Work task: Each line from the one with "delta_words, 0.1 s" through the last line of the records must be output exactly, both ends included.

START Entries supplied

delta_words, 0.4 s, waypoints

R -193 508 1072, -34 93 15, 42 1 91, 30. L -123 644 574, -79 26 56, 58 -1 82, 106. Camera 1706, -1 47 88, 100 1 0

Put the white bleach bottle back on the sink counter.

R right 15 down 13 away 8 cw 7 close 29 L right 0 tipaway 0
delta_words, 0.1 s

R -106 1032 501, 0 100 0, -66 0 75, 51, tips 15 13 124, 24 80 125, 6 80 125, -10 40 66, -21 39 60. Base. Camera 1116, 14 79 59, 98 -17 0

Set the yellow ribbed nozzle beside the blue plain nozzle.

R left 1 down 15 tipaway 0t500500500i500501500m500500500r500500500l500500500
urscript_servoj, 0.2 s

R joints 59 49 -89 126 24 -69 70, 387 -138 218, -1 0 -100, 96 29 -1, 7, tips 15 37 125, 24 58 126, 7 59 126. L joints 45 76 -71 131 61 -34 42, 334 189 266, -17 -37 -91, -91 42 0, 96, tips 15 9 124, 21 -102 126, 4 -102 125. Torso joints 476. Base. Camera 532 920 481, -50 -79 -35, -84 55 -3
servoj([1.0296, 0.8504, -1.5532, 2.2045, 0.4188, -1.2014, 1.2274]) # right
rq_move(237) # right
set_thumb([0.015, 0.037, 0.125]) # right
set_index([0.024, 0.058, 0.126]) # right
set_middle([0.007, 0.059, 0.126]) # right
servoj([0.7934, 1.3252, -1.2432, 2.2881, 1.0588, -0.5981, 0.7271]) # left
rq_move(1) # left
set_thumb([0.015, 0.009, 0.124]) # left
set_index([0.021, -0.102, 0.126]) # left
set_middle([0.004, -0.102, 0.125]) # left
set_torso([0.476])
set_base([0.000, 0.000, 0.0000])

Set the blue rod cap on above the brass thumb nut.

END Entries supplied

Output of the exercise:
delta_words, 0.1 s

R -106 1032 501, 0 100 0, -66 0 75, 51, tips 15 13 124, 24 80 125, 6 80 125, -10 40 66, -21 39 60. Base. Camera 1116, 14 79 59, 98 -17 0

Set the yellow ribbed nozzle beside the blue plain nozzle.

R left 1 down 15 tipaway 0t500500500i500501500m500500500r500500500l500500500
urscript_servoj, 0.2 s

R joints 59 49 -89 126 24 -69 70, 387 -138 218, -1 0 -100, 96 29 -1, 7, tips 15 37 125, 24 58 126, 7 59 126. L joints 45 76 -71 131 61 -34 42, 334 189 266, -17 -37 -91, -91 42 0, 96, tips 15 9 124, 21 -102 126, 4 -102 125. Torso joints 476. Base. Camera 532 920 481, -50 -79 -35, -84 55 -3
servoj([1.0296, 0.8504, -1.5532, 2.2045, 0.4188, -1.2014, 1.2274]) # right
rq_move(237) # right
set_thumb([0.015, 0.037, 0.125]) # right
set_index([0.024, 0.058, 0.126]) # right
set_middle([0.007, 0.059, 0.126]) # right
servoj([0.7934, 1.3252, -1.2432, 2.2881, 1.0588, -0.5981, 0.7271]) # left
rq_move(1) # left
set_thumb([0.015, 0.009, 0.124]) # left
set_index([0.021, -0.102, 0.126]) # left
set_middle([0.004, -0.102, 0.125]) # left
set_torso([0.476])
set_base([0.000, 0.000, 0.0000])

Set the blue rod cap on above the brass thumb nut.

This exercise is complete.